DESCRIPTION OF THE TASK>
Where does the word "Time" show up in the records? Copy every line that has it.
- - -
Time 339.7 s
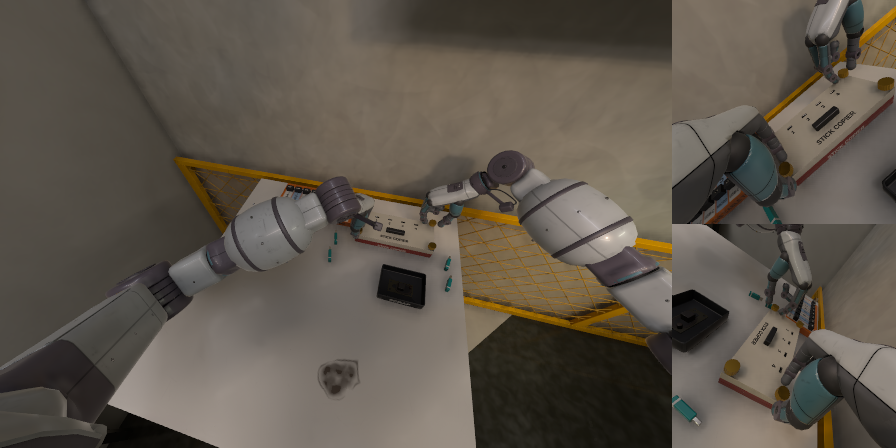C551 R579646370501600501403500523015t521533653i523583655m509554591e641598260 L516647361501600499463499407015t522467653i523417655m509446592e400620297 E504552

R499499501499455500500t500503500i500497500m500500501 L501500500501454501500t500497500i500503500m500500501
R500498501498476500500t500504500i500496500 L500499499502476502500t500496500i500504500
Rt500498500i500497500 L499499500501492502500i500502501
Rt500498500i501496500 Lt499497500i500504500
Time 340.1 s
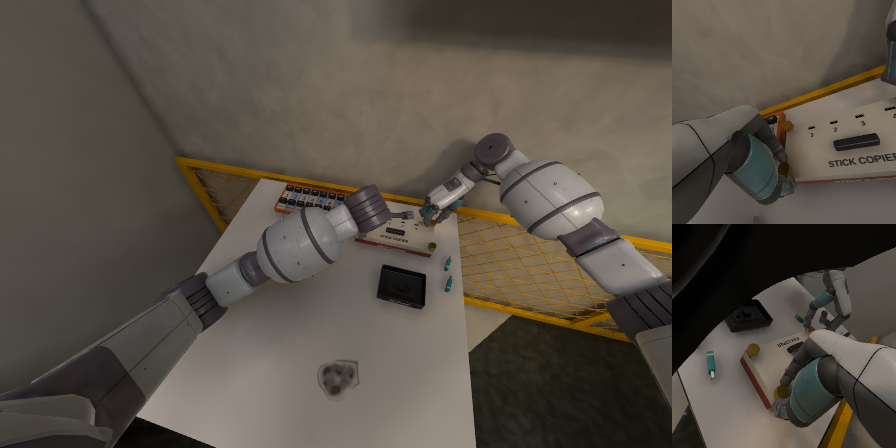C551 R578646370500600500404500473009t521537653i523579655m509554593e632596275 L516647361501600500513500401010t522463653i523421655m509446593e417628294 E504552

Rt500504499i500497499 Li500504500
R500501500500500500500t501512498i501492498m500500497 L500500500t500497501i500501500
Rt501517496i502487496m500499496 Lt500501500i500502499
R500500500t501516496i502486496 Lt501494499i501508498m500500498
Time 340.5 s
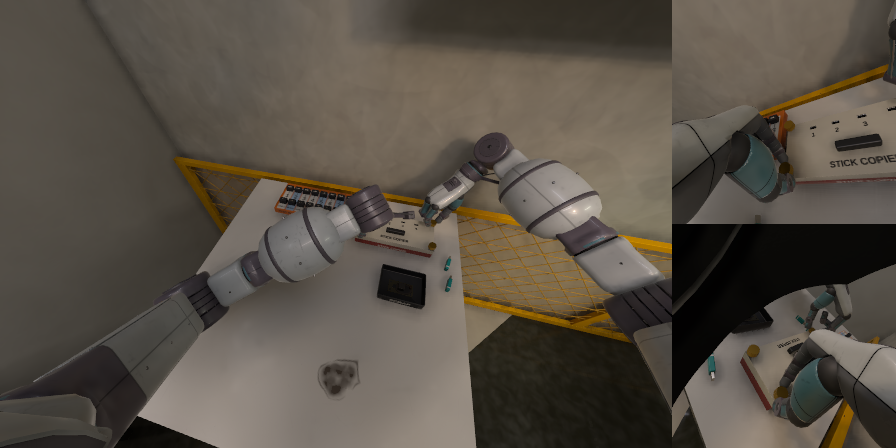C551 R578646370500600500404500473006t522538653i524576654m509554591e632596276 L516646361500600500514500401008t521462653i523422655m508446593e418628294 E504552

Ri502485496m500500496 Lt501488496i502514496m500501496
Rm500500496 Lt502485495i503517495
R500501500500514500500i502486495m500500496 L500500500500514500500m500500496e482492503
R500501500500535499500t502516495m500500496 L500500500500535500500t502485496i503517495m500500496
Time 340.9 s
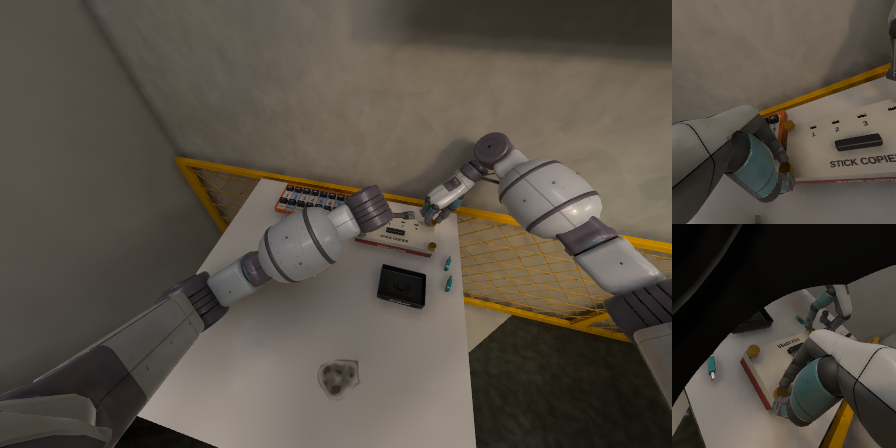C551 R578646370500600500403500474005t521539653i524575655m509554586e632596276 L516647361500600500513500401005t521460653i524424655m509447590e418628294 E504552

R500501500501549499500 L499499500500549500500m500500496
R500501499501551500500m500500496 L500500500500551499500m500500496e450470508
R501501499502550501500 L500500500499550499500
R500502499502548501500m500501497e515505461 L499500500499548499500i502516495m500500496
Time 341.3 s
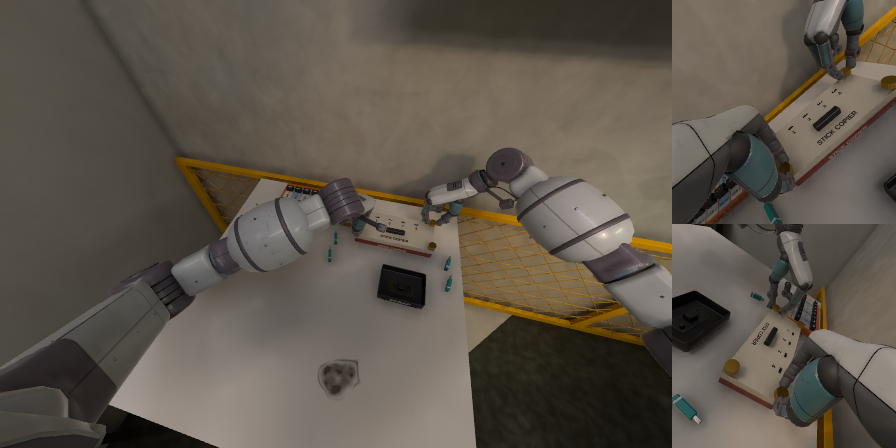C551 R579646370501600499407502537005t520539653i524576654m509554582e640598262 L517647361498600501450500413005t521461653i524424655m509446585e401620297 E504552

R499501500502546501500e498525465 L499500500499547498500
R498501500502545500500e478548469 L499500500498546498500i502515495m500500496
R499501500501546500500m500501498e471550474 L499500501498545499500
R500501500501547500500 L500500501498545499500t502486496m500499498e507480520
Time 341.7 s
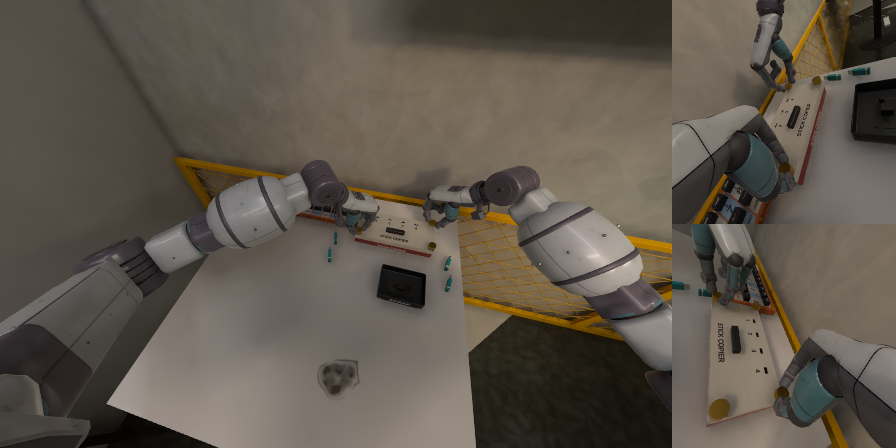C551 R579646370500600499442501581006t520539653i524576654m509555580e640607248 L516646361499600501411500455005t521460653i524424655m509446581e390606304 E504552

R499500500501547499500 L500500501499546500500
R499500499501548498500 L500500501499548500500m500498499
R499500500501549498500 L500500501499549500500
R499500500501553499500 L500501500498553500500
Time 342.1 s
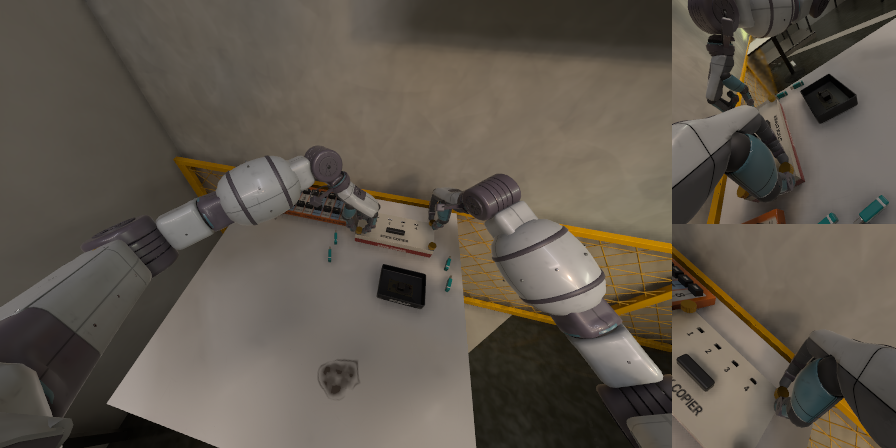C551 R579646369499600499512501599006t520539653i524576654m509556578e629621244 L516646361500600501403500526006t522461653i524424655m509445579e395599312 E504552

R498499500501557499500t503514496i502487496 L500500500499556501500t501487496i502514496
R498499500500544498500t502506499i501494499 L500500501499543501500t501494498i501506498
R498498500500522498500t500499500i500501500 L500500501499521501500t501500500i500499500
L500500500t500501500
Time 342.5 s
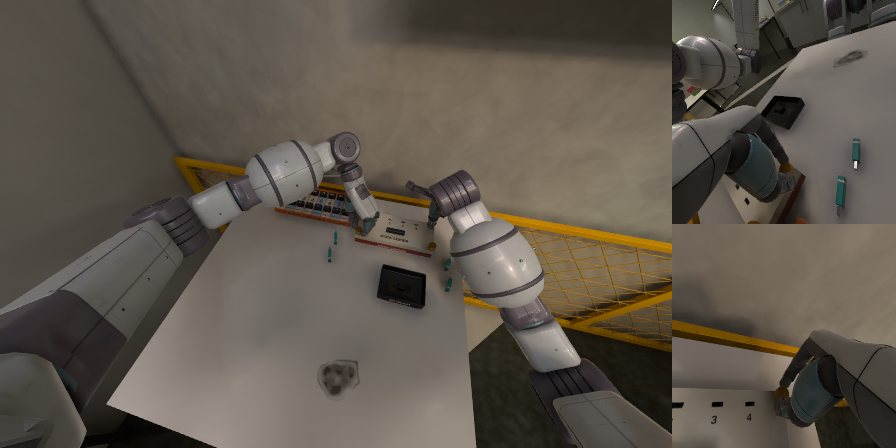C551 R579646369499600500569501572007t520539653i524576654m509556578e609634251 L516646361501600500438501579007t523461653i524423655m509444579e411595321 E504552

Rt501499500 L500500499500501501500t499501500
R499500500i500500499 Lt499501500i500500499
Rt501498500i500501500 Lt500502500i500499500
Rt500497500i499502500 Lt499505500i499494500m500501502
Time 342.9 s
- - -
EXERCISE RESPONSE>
Time 339.7 s
Time 340.1 s
Time 340.5 s
Time 340.9 s
Time 341.3 s
Time 341.7 s
Time 342.1 s
Time 342.5 s
Time 342.9 s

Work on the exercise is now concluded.